Reaction Weekend

Lost Classic – JRR Tolkien’s The Silmarillion

BY Alastair Benn | tweet alastair_benn   /  8 February 2019

JRR Tolkien and his wife Edith Tolkien are buried together in Wolvercote cemetery in north Oxford. Along with their names, the grey Cornish granite head stone is inscribed with two further monikers: Beren for Tolkien and Luthien for Edith.

The story of Beren and Luthien makes up the central tale of The Silmarillion – a precursor to the epic story narrated in The Lord of The Rings. Although the two works inhabit the same mythopoeic universe, they are written in completely different styles – whereas The Lord of The Rings is all wonderful story-telling, fine detail and long conversations, there is virtually no descriptive foregrounding in The Silmarillion, the men and elves that populate its pages are heroic, mysterious, with psychological depth derived by virtue of their great deeds.

The Lord of The Rings is of course one of the highest selling books of fiction ever written, with over 150 million copies sold worldwide and has won fans as various as Joni Mitchell and her husband Chuck Mitchell, who were so impressed by the Trilogy that they founded a publishing company called Gandalf, the philosopher and novelist Iris Murdoch, who wrote “I have been delighted, carried away, absorbed by The Lord of the Rings” in a fan letter to Tolkien and poet W.H. Auden, who came up to Oxford one generation later than Tolkien (“The War of the Ring is one of the very few books which I shall keep re-reading all my life”).

The Silmarillion was published posthumously, with several of the stories filled in by his son Christopher from notes and half-finished manuscripts. On release, it was poorly reviewed: Robert M. Adams of The New York Review of Books called the work “an empty and pompous bore”; The New Statesman’s Peter Conrad noted (rather glibly) – “Tolkien can’t actually write.”

It’s easy to see why The Silmarillion is so unloved – it’s so full of incomprehensible names, the warrior Turin Turambar, the elf stronghold Nargothrond, Thingol Thranduil, King of the woodland elves that it can get a bit confusing at points – so he’s so and so’s brother?
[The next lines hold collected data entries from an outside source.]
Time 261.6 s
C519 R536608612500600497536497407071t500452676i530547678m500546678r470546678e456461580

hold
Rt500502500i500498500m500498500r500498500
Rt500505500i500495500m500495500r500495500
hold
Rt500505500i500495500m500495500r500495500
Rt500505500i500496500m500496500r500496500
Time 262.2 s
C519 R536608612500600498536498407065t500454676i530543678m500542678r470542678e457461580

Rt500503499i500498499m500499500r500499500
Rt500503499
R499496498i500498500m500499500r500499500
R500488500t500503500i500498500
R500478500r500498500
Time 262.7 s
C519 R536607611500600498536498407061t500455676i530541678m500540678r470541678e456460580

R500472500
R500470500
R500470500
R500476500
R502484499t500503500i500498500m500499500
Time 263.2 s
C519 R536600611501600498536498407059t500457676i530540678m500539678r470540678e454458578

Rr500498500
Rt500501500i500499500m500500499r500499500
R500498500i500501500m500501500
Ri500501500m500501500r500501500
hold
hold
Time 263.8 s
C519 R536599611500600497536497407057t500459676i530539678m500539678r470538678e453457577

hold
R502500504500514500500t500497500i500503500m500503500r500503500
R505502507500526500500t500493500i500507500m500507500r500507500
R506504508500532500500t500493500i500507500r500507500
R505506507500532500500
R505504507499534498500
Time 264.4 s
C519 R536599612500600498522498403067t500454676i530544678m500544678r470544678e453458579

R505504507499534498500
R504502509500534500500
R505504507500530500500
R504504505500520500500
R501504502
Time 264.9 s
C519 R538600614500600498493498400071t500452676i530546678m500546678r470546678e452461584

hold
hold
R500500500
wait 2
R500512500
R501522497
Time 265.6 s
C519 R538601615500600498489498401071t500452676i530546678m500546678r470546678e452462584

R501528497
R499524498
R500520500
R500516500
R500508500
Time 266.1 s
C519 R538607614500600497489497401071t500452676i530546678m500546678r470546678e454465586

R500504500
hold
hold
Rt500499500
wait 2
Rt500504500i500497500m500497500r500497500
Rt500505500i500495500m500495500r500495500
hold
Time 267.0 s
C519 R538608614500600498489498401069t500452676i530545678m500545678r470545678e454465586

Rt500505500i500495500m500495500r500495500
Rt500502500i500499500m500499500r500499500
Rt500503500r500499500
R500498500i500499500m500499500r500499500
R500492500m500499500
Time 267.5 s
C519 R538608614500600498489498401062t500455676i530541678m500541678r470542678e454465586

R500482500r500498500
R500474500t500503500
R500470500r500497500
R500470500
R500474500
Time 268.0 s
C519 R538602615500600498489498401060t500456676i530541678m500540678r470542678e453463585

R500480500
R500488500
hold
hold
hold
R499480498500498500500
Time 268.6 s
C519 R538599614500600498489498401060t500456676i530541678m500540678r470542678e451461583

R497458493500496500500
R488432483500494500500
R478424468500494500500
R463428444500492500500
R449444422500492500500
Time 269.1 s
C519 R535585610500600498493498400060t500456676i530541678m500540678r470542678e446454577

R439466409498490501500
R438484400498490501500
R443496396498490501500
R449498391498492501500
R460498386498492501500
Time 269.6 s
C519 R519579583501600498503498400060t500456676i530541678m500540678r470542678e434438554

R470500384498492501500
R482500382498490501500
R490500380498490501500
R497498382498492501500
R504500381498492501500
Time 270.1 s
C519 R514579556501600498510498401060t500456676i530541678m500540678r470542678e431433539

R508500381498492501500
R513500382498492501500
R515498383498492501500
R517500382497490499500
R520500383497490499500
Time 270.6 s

Ah right.

So why did Tolkien choose two characters from his supposedly inferior work to adorn his grave? After all, there are plenty of wonderfully convincing relationships in The Lord of The Rings Trilogy: Faramir of Gondor and Eowyn or Rohan, the elves Celeborn and Galadriel, Aragorn and his elf-queen Arwen or even the hobbits Sam Gamgee and Rosie Cotton.

It is also a far more unforgiving text – while The Lord of The Rings builds on the harsh moral universe of Anglo-Saxon epic with a Christian gloss that speaks to themes of redemption, healing and divine guidance (as he dies Theoden, King of Rohan, says: “I go now to the halls of waiting to sit beside my fathers, until the world is renewed”), The Silmarillion tells a far darker story – fortune wrecks the best-laid plans and the Gods have retreated from the world.

The story of Beren and Luthien holds the key to why the Silmarillion should not be neglected, but read alongside the epic of the ring.

Beren is a mortal man. One day walking in the woods in the evening time he sees Luthien, an elf, dancing “upon the unfaded grass.” He falls in love, and she with him. But there is trouble ahead – her Father, the elf-king, who cannot bear to see her with a mortal man, tells Beren that he can only win her hand if he brings him a Silmaril, a precious jewel made by the elvish master craftsman Feanor, which has been stolen by the evil Morgoth, who has Sauron (remember him? Turns into an enormous eye) as a servant.

Beren and Luthien recover the jewel but at great cost, dying in the attempt. Aragorn takes up the story in The Fellowship of The Ring: “It is sung that they met again beyond the Sundering Seas, and after a brief time walking alive once more in the green woods, together they passed, long ago, beyond the confines of this world.”

Aragorn is mortal but he too loves an elf, Arwen. And he too is set a task by her Father who decrees that only the King of Gondor can marry her, the kingdom to which he is heir. His many tasks and efforts culminate in his ascent to the throne after Sauron is defeated at the last when the ring is destroyed.

In the great epic of Roman civilization, Virgil’s Aeneid, there is constantly a kind of double vision at work – when Aeneas grasps the golden bough that unlocks the underworld, you feel history folding around his hand. In a moment, he opens the way to the founding of Rome and to the future of an Empire.

Tolkien too has the gift of this double vision and indeed his synthesis of the stories of Beren, Luthien, Aragorn and Arwen leaked into the experience of his own great love. He wrote of his love for Edith: “For ever (especially when alone) we still met in the woodland glade, and went hand in hand many times to escape the shadow of imminent death before our last parting.”